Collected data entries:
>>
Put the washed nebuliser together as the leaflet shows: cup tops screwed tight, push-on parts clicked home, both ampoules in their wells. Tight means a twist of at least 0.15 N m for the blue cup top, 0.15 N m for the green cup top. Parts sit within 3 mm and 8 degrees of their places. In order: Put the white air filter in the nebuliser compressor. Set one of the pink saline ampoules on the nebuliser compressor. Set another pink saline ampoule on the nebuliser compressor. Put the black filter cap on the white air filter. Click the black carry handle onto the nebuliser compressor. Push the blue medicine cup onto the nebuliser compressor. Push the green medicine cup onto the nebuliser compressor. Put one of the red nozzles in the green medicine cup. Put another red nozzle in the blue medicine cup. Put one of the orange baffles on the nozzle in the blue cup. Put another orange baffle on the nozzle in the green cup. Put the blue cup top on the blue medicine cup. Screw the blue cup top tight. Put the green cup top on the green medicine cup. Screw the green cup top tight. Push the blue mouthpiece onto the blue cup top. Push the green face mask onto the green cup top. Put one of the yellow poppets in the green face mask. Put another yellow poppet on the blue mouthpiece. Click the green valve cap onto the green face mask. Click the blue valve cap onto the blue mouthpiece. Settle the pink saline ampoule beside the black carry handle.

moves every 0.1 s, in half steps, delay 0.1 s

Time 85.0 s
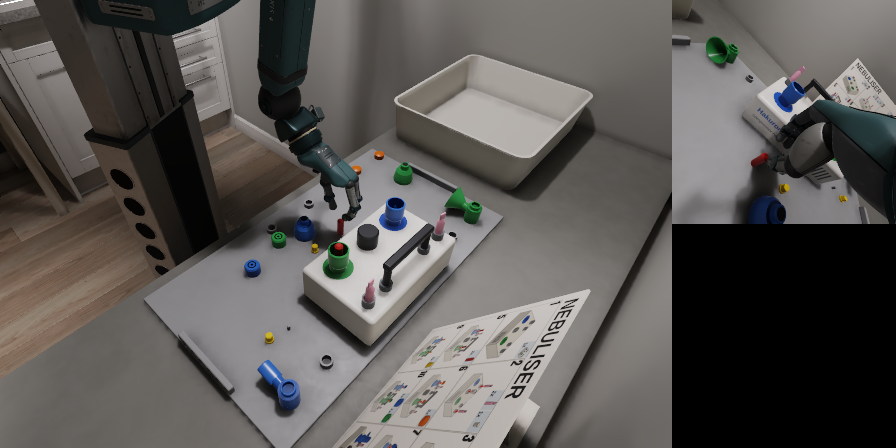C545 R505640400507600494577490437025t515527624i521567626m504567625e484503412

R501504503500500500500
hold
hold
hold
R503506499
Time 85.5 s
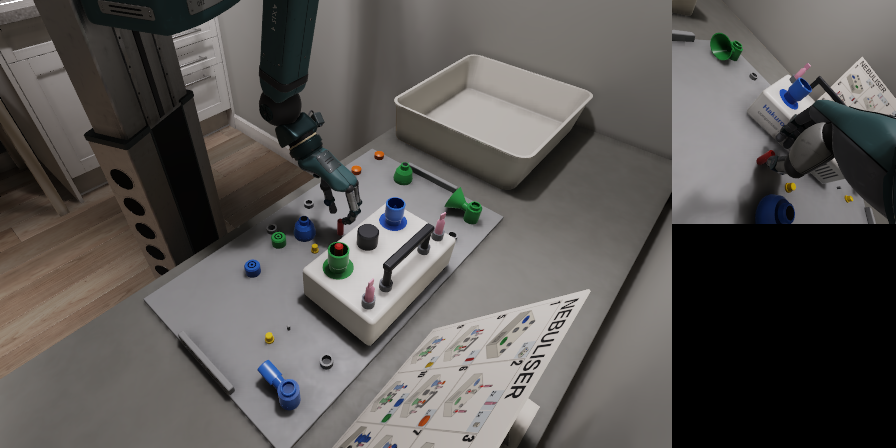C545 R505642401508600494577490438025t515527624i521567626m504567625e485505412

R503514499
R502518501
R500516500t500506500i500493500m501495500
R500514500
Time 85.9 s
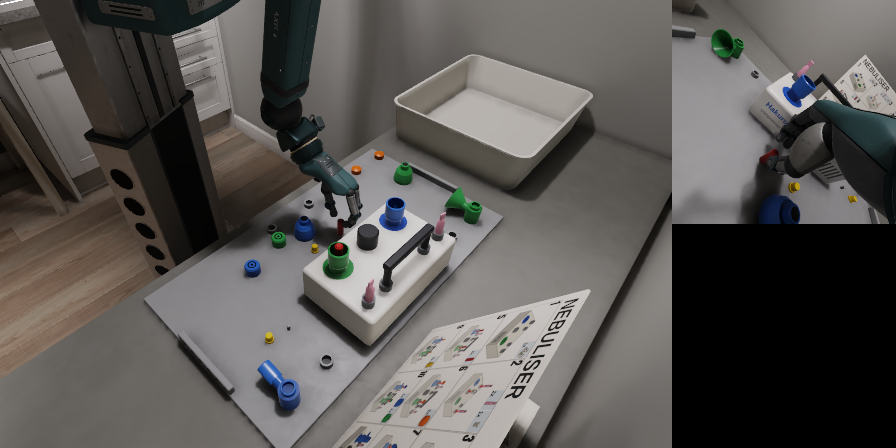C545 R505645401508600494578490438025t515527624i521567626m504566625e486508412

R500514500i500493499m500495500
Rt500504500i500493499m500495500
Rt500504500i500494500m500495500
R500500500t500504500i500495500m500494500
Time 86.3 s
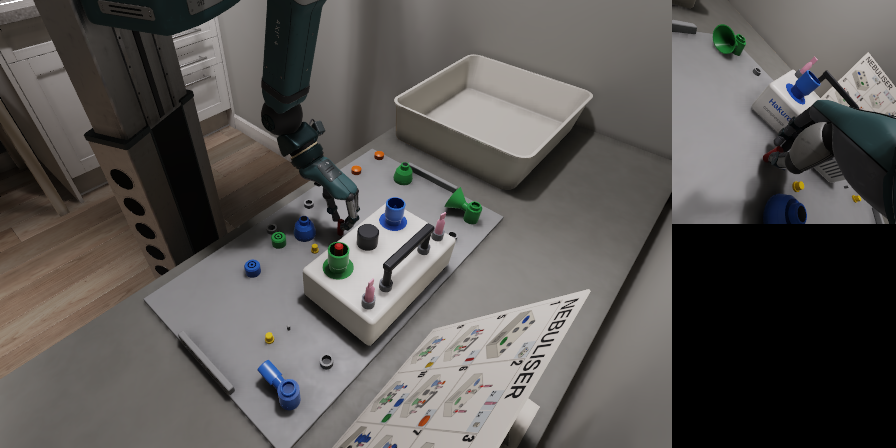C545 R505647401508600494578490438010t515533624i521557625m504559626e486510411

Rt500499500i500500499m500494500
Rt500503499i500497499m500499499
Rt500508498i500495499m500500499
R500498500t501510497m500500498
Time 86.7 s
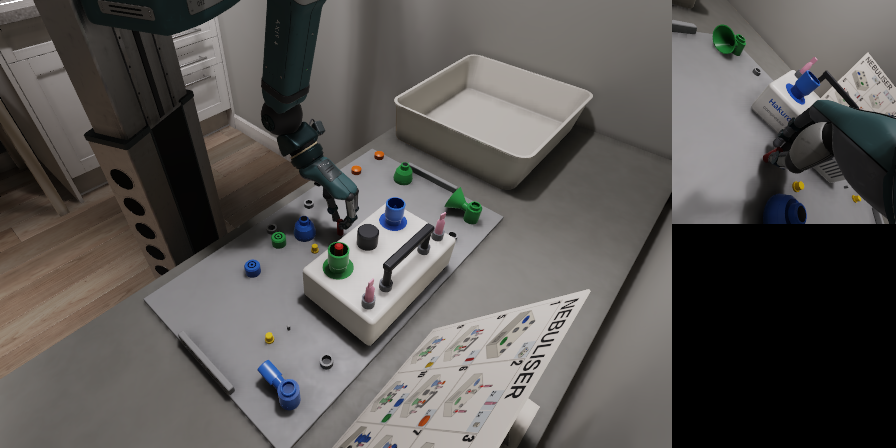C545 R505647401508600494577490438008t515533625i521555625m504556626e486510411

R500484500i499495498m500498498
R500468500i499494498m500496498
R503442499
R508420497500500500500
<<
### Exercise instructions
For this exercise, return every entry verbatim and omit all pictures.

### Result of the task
Put the washed nebuliser together as the leaflet shows: cup tops screwed tight, push-on parts clicked home, both ampoules in their wells. Tight means a twist of at least 0.15 N m for the blue cup top, 0.15 N m for the green cup top. Parts sit within 3 mm and 8 degrees of their places. In order: Put the white air filter in the nebuliser compressor. Set one of the pink saline ampoules on the nebuliser compressor. Set another pink saline ampoule on the nebuliser compressor. Put the black filter cap on the white air filter. Click the black carry handle onto the nebuliser compressor. Push the blue medicine cup onto the nebuliser compressor. Push the green medicine cup onto the nebuliser compressor. Put one of the red nozzles in the green medicine cup. Put another red nozzle in the blue medicine cup. Put one of the orange baffles on the nozzle in the blue cup. Put another orange baffle on the nozzle in the green cup. Put the blue cup top on the blue medicine cup. Screw the blue cup top tight. Put the green cup top on the green medicine cup. Screw the green cup top tight. Push the blue mouthpiece onto the blue cup top. Push the green face mask onto the green cup top. Put one of the yellow poppets in the green face mask. Put another yellow poppet on the blue mouthpiece. Click the green valve cap onto the green face mask. Click the blue valve cap onto the blue mouthpiece. Settle the pink saline ampoule beside the black carry handle.

moves every 0.1 s, in half steps, delay 0.1 s

Time 85.0 s
C545 R505640400507600494577490437025t515527624i521567626m504567625e484503412

R501504503500500500500
hold
hold
hold
R503506499
Time 85.5 s
C545 R505642401508600494577490438025t515527624i521567626m504567625e485505412

R503514499
R502518501
R500516500t500506500i500493500m501495500
R500514500
Time 85.9 s
C545 R505645401508600494578490438025t515527624i521567626m504566625e486508412

R500514500i500493499m500495500
Rt500504500i500493499m500495500
Rt500504500i500494500m500495500
R500500500t500504500i500495500m500494500
Time 86.3 s
C545 R505647401508600494578490438010t515533624i521557625m504559626e486510411

Rt500499500i500500499m500494500
Rt500503499i500497499m500499499
Rt500508498i500495499m500500499
R500498500t501510497m500500498
Time 86.7 s
C545 R505647401508600494577490438008t515533625i521555625m504556626e486510411

R500484500i499495498m500498498
R500468500i499494498m500496498
R503442499
R508420497500500500500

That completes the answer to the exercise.